LE PRIME REGOLE DELLA NOSTRA LINGUA
(Irina Tuzzolino)
Pietro Bembo ritratto da Tiziano
Le prime regole della lingua letteraria italiana sono state fissate dal cardinale Pietro Bembo nella prima metà del ‘500 in pieno Rinascimento in un’opera dialogica che per tradizione viene denominata Prose della volgar lingua. È di fatto una grammatica che fissa le norme della lingua letteraria italiana, il suo glamour, parola coniata dalla deformazione di grammar, grammatica. L’intento di Bembo è stato quello di codificare la lingua italiana d’arte sui testi di scrittori, Petrarca e Boccaccio, universalmente ritenuti eccellenti per realizzare un ideale di bellezza al di là del tempo e dei paesi, emulando la grandezza degli antichi. L’operazione cultuale di Bembo trovò riscontro nelle opere di Michelangelo Raffaello e di altri artisti del Rinascimento , di cui fu amico e collezionista . Infatti non trascurò di interessarsi a tutte le manifestazioni della cultura, come pure della società e della politica. Da cittadino veneziano divenne apprezzato e appagato uomo di corte, in particolare quella di Urbino, governata dai Montefeltro, e quella romana del pontefice Leone X. Fu in corrispondenza con Erasmo da Rotterdam e con i dotti bizantini venuti in Italia dopo la conquista turca di Costantinopoli. Collaborò con lo stampatore veneziano Aldo Manuzio come curatore della stampa degli autori classici e ideò libri di dimensioni ridotte, antenati dei nostri tascabili. La porpora cardinalizia con cui lo ritrae Tiziano giunse tardi a sessantanove anni, dopo una intensa vita mondana in cui non mancarono gli amori per donne belle e di rango elevato, tra queste Lucrezia Borgia, moglie del duca Alfonso d’Este. Dall’esperienza amorosa sono influenzate le poesie d’amore nelle quali fissa il canone dell’imitazione petrarchesca ed il trattato Gli Asolani . In una delle Stanze scrive sull’amore:
Amore è gratiosa et dolce voglia
che i più selvaggi et più feroci affrena;
Amor d’ogni viltà l’anime spoglia
et le scorge a diletto e trahe di pena;
Amor le cose humili ir alto invoglia
le brevi et fosche eterna e rasserena;
Amor è seme d’ogni ben fecondo,
et quel ch’informa et regge et serva il mondo.

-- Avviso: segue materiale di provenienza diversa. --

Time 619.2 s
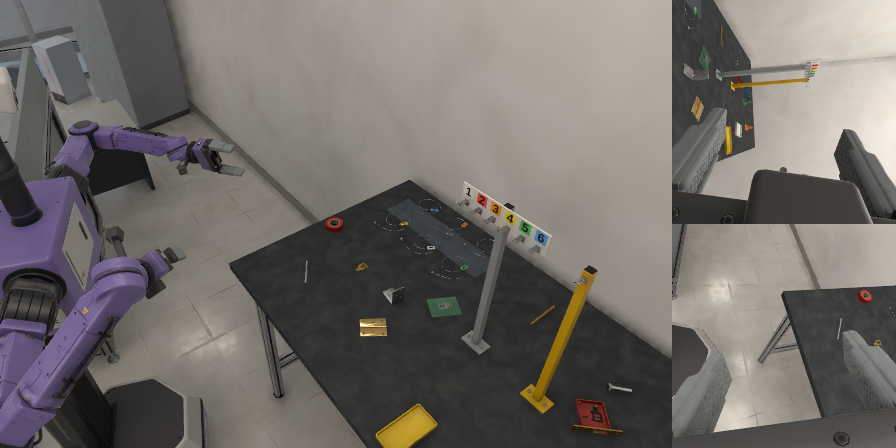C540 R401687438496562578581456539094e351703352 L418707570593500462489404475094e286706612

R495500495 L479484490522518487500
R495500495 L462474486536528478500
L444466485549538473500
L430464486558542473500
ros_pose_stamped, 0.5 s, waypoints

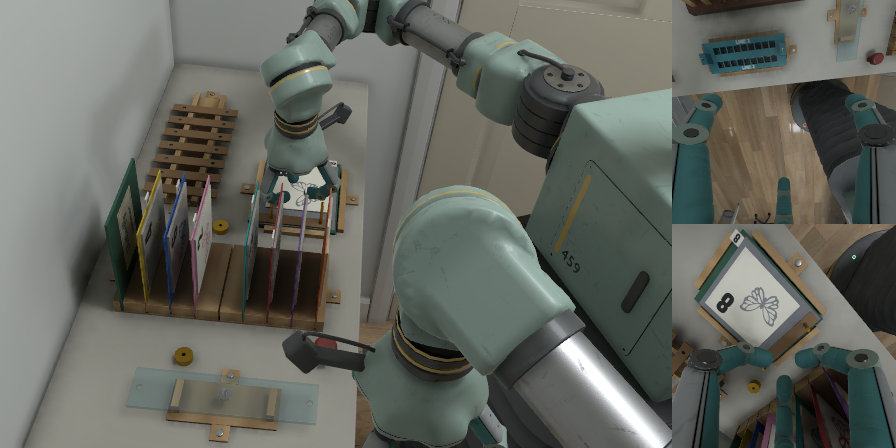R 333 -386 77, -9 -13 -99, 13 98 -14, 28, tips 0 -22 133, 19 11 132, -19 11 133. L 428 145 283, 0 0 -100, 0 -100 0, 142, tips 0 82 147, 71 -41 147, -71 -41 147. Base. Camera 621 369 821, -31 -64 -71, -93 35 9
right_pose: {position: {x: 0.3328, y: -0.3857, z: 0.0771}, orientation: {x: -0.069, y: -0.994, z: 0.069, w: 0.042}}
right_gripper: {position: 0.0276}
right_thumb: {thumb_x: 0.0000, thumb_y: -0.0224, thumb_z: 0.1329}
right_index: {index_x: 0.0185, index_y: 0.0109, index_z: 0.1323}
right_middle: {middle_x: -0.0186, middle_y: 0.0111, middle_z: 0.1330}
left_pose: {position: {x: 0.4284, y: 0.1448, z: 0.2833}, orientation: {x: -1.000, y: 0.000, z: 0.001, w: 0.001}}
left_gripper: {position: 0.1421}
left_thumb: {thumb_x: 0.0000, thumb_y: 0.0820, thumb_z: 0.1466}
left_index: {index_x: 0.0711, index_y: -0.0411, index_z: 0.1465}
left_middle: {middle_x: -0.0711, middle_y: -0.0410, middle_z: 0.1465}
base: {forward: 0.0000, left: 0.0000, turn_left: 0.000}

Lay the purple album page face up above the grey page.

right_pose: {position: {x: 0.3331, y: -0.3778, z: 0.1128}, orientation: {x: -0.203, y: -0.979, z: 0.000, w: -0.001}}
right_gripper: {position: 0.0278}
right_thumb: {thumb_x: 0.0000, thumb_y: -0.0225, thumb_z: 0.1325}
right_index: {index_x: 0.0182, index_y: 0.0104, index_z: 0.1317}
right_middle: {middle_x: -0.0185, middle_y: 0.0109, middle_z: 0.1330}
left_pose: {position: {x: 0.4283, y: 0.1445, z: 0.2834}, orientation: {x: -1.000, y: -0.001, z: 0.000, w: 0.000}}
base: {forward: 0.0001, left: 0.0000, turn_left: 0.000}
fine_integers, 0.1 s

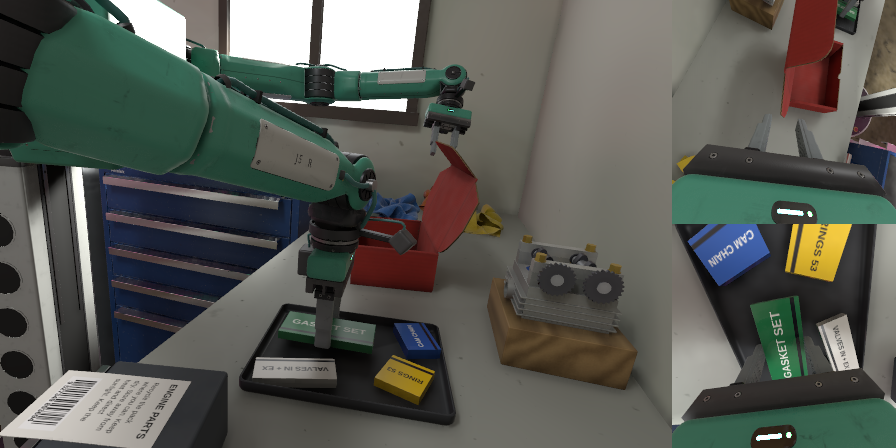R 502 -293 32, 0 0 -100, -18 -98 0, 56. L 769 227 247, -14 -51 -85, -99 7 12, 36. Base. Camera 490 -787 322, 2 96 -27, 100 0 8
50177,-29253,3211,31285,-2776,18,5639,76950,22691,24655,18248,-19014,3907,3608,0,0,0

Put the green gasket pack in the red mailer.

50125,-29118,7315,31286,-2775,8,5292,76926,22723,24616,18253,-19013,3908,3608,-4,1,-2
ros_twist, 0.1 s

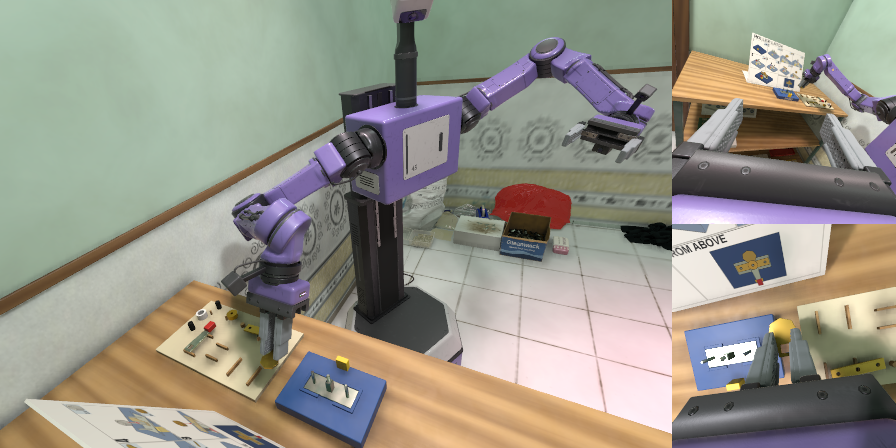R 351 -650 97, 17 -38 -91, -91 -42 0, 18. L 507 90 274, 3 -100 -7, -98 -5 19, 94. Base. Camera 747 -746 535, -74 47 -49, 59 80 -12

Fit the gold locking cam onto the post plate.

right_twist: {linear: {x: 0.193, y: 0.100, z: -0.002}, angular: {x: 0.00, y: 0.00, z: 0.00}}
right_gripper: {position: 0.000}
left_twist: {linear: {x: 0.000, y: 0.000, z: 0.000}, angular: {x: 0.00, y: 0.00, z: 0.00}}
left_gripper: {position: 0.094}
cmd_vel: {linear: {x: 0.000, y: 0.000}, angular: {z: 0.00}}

Da uomo del Rinascimento coniugò con equilibrio cultura e natura, infatti amò la campagna e i giardini; nella sua proprietà detta il Nonianum allestì un orto botanico ante litteram. Anche in questa passione si ispirò ad un modello, quello di Cicerone che in alcune sue opere sviluppa il tema della contiguità di natura e studio in un contesto di amicizia fondata sull’affinità di gusti e di indole. Ne è un esempio questa nota: “Leggo, scrivo quand’io voglio, cavalco, cammino, passeggio molto spesso per entro un boschetto che io ho a capo dell’orto. Del quale orto piacevole e bello, talora colgo di mano mia un canestruccio di fragole per la mattina la quali poscia m’odorano non solo in bocca, ma ancora per tutta la mensa”. L’autorità culturale di Pietro Bembo nell’ambito dell’uso letterario della lingua e della poesia italiana è durata a lungo, circa quattro secoli. Recentemente a Padova la mostra Pietro Bembo e l’invenzione del Rinascimento ha svelato al grande pubblico l’opera e gli interessi culturali di questa eminente figura del Rinascimento.